Preussen, Österreich, Russland, England und Frankreich (mit der dort wiederkehrenden Monarchie) waren die 5 Großmächte, die mit Vertretern von insgesamt rund 200 weiteren Staaten am Tisch saßen. Der gastgebende Kaiser Franz I. hatte mit seinen Untertanen (vor allem den Wienern) die Ehre und Last, rund 100.000 Gäste aus diesem Anlass zu bewirten und bei Laune zu halten. Das bedeutete u.a. große Kosten, die den Steuerzahlern verordnet wurden.

Fürst Metternich (A), Talleyrand (F), der Zar (R) und die Vertreter Englands waren die wichtigsten Akteure des Kräftemessens, die preußischen Vertreter waren eher im Hintergrund. Die Menschen der damaligen Zeit hofften nach 23 Jahren ununterbrochener Kriegshandlungen auf einen dauerhaften Frieden und stabile neue Grenzen und Staatsgebilde. Auch Frauen spielten eine wichtige Rolle; die Maitressen der beiden bekannten Frauenhelden Metternich und Talleyrand waren Schwestern und sorgten neben ihren „Tätigkeiten“ für manch ungeplanten, aber entscheidenden Nachrichtenverkehr zwischen den Kontrahenten. Da sage doch bitte keiner, die Frauen hätten früher in der Politik keine Rolle gespielt…
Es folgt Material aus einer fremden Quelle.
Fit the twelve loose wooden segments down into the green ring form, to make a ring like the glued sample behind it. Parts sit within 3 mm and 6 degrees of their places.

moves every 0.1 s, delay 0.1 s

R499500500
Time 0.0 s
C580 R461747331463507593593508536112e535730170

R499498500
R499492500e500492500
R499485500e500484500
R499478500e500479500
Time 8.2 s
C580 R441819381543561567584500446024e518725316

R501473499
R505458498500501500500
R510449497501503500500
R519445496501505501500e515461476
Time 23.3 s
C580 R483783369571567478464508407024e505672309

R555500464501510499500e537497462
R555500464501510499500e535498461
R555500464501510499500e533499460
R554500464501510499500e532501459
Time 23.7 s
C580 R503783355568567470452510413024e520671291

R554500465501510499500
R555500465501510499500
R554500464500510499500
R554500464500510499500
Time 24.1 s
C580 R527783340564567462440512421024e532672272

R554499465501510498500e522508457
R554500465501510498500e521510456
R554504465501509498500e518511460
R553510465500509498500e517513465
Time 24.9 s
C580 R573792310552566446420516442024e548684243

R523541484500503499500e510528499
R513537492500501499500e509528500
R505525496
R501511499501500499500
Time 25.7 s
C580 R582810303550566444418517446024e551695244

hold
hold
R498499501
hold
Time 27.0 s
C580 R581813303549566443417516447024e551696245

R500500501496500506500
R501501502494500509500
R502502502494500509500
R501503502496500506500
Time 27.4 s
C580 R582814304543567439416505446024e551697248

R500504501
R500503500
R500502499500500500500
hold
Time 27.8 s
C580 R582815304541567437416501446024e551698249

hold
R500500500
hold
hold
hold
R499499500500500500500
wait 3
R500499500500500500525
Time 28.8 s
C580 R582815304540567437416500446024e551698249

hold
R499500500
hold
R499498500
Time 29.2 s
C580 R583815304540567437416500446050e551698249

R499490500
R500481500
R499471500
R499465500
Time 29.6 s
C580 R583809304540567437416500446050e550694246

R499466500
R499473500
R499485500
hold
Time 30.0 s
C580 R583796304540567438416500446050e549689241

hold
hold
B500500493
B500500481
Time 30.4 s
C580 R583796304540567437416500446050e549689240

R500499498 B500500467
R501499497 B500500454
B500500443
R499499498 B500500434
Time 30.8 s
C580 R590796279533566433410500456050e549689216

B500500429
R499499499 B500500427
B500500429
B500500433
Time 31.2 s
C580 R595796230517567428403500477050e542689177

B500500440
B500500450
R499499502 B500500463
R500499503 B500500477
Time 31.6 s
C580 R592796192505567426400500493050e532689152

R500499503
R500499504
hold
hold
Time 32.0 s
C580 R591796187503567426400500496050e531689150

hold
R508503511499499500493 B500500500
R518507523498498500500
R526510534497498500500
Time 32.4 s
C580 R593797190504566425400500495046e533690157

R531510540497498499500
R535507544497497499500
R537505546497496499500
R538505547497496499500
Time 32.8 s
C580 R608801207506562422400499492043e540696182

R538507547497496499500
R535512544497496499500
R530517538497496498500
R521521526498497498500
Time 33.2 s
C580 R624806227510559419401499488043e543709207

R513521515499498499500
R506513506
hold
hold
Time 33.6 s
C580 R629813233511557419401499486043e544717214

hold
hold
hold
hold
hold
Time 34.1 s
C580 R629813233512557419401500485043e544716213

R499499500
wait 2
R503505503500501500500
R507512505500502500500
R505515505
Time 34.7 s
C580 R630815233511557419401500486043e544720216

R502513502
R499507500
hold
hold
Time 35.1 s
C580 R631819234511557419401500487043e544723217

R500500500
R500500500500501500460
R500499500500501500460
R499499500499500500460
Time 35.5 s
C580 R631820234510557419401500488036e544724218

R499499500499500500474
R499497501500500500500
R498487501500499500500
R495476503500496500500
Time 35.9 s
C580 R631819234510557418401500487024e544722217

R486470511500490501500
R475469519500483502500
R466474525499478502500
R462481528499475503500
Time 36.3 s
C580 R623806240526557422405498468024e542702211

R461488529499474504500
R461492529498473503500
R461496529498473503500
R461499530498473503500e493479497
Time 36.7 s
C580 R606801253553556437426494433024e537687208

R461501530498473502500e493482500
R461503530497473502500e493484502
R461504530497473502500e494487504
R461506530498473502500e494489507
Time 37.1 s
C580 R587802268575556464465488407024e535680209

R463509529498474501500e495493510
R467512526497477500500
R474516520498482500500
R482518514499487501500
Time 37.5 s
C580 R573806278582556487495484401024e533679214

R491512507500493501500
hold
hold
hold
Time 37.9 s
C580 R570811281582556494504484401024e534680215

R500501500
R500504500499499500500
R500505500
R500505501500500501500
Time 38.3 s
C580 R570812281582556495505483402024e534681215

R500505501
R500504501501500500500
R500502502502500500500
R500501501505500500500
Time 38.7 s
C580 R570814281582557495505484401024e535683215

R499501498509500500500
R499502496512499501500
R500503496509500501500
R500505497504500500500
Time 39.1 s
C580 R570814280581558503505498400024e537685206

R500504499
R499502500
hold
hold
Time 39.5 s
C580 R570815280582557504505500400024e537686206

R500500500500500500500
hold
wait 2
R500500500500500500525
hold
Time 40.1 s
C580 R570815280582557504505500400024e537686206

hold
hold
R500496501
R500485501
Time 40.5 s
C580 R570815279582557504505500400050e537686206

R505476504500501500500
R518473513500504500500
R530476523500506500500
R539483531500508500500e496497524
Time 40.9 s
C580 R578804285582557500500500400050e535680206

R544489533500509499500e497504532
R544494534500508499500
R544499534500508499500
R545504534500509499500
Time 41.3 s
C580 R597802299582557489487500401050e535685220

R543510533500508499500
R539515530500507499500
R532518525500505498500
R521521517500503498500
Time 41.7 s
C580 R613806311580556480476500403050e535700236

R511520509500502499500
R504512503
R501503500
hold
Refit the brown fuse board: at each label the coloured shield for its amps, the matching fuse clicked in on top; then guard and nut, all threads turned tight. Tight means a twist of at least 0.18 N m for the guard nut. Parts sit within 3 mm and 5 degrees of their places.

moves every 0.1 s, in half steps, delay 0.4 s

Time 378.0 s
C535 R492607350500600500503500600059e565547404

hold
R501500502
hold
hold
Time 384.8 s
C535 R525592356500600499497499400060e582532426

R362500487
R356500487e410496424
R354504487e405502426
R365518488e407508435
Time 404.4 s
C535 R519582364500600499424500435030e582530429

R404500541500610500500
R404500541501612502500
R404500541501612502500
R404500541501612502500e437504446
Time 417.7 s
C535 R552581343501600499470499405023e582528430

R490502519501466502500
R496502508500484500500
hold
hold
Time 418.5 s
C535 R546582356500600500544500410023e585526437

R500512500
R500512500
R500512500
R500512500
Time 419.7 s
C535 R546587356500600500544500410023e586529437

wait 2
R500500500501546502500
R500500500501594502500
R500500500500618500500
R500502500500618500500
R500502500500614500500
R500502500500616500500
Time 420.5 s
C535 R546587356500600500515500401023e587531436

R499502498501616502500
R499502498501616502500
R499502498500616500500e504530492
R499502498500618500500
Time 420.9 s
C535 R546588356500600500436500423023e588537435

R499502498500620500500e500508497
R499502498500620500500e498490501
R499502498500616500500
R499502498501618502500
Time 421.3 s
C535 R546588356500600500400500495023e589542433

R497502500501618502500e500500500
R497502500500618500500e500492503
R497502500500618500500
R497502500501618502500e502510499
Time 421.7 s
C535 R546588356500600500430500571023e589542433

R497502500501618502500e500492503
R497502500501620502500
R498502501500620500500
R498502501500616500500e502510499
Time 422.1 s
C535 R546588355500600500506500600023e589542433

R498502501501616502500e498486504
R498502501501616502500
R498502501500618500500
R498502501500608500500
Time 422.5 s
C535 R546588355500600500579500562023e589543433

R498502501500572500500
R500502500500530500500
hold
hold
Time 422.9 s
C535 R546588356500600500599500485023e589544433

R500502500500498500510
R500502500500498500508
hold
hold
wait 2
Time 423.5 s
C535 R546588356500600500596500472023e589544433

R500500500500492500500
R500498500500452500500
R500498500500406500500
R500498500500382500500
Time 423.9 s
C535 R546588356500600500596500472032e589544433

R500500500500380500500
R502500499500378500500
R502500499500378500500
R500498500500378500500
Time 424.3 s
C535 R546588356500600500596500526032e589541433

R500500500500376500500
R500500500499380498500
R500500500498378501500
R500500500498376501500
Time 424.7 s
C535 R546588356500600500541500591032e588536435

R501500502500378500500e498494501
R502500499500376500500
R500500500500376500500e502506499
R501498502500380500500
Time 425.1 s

Das Ergebnis des Kongresses kann so zusammengefasst werden: der politische Zustand von 1792 wurde wieder hergestellt; die Großmächte bekamen gegenüber der vornapoleonischen Zeit ein bisschen mehr Land, dem besiegten Frankreich dagegen was weggenommen, nämlich das Elsass. Im neu gegründeten „Deutschen Bund“(inkl. Preußen und Österreich) sollten zwar alle bestehenden (Klein-)Staaten eigene Länderverfassungen erstellen, doch das unterblieb größtenteils. Der Status quo wurde der Machtinteressen wegen eher zementiert als verändert.

Der Ruf nach Liberalisierung wie Zensurfreiheit und bürgerliche Rechte, gefordert u.a. von Studenten, verhallte für einige Jahrzehnte. Er konnte aber nie ganz unterdrückt werden. Immerhin blieb Europa 50 Jahre von echten kriegerischen Auseinandersetzungen verschont.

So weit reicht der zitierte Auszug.